Главный волхв города поприветствовал собрата пусть и без особого радушия, но и не холодно, согласился разделить трапезу и, пригубив вино, до коего был большим охотником, довольно прищурился.
— Геритское? — спросил он, разглядывая чеканку на кубке.
— Тридцатилетней выдержки, — кивнул Твёрд. — Каждая капля солнцем напитана.
— Так и есть, — улыбнулся Завид. — Вот, скажи, как ты умудряешься такое вино выбирать? Сам же ни капли не пробуешь.
— Сердцем чую, — без улыбки ответил Твёрд. — Рад, что вино моё тебе по нраву. Прикажешь, так принесут ещё.
— Хватит мне, — покачал головой старый волхв. — Не хватало ещё захмелеть. Не в тех мы с тобой годах, чтобы допьяна пить.
— Твоя правда. Тогда скажи, с чем пришёл ко мне? Неужто прогневил тебя чем-то?
— А что же поводы нужны, чтобы давних знакомцев проведывать? — вскинул брови старик. — мы с тобой давненько уже плечом к плечу подле Государя стоим, покой его охраняем.
— И это верно.
— Только послушай меня, не гневись. Не нужен Государю сейчас твой совет. И место твоё не здесь. Не любишь ведь ты стольный Богорад. Тебе бы всё по землянкам хорониться, да нечисти головы рубить. Вот и отправляйся туда, где нужен больше всего.
— Всё ладно говоришь, Завид, — спокойно ответил Твёрд, хотя в груди так и клокотало т гнева. — Да только не своей волей я здесь. Государь призвал. Как отпустит, так сразу в Вежу поеду, и ещё долгие годы ты меня не увидишь.
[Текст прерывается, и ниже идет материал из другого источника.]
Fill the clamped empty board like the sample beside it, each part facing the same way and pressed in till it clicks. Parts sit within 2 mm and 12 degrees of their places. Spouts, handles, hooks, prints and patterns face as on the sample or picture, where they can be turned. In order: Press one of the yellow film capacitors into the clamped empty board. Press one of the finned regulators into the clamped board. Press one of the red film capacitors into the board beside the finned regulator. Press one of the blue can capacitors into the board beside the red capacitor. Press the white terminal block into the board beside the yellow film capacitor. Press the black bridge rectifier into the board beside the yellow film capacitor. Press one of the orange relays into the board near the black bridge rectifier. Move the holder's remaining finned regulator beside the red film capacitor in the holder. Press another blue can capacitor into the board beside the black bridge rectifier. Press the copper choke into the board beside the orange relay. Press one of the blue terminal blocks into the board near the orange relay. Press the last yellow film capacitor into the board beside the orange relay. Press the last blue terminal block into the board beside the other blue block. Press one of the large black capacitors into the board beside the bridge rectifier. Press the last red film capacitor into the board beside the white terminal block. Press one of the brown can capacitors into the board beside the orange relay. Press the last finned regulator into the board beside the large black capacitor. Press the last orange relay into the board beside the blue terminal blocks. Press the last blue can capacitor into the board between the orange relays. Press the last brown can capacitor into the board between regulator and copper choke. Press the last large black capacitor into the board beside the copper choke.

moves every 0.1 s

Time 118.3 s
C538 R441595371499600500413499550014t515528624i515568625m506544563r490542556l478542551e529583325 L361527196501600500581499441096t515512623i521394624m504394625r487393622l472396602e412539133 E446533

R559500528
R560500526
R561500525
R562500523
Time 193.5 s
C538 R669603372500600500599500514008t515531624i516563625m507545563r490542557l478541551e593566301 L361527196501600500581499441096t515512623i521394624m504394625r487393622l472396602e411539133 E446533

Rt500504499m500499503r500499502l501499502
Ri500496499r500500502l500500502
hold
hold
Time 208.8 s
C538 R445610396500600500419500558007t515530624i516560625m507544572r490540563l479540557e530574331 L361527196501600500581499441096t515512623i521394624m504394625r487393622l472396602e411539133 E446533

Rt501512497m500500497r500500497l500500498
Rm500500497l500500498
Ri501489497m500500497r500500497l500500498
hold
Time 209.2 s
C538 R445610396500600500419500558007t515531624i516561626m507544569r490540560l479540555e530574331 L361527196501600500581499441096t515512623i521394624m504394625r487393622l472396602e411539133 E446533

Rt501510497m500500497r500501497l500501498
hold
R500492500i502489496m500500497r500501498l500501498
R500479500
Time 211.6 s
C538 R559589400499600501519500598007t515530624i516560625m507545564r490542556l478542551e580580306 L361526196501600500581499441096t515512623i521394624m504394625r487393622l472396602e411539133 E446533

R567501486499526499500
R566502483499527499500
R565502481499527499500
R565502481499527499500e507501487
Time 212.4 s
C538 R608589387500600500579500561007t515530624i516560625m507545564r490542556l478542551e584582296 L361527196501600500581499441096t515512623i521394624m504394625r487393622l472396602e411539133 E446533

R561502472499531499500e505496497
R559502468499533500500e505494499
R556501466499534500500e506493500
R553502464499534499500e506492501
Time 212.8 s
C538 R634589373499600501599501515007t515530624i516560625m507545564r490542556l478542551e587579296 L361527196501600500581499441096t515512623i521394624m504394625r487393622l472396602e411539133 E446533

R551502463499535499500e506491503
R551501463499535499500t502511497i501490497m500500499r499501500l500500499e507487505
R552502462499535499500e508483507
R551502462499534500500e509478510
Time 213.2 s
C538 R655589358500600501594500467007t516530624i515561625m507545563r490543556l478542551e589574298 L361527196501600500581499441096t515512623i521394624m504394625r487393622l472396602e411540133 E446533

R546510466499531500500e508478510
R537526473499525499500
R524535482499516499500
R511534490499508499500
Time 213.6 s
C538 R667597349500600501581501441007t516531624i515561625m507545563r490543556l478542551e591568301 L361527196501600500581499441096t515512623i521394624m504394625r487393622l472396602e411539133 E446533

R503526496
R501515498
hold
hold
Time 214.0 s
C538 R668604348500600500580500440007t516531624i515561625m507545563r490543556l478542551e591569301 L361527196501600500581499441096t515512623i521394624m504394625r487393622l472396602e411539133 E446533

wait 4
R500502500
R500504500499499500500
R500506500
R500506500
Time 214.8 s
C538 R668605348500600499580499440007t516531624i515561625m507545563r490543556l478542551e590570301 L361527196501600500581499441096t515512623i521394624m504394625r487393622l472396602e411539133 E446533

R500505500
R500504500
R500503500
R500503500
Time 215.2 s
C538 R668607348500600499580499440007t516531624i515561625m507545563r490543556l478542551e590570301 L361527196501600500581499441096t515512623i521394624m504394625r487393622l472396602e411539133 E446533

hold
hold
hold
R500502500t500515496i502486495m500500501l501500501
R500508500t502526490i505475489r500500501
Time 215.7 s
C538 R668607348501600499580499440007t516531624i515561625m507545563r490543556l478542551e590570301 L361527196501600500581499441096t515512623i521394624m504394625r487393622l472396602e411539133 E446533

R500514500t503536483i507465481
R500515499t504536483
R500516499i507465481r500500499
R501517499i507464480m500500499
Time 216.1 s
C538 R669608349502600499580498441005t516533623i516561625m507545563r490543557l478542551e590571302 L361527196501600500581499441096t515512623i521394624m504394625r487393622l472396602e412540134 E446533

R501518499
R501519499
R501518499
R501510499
— А может и не ждать слова государева? Никто тебя не покарает, слово даю.
— Слово твоё крепкое, то я знаю, только не нам с тобой решать, кого к престолу призывать, а кого прочь гнать.
Не понравился старику ответ, вон как глазами сверкнул. Ну ничего, хоть и старше он Твёрда сотни на три лет, но не развалится от слов.
— Рад, что слово государево для тебя будто закон божий — непререкаемо, — ровным голосом ответил Завид, что плохо вязалось с побагровевшим лицом. — Спасибо за хлеб-соль, пойду я.
— Рад был гостю дорогому. Прости, проводить не смогу. Устал с дороги.
— Понимаю. Столько вёрст проскакать, не шутка. Прощай, Твёрд Радимилович.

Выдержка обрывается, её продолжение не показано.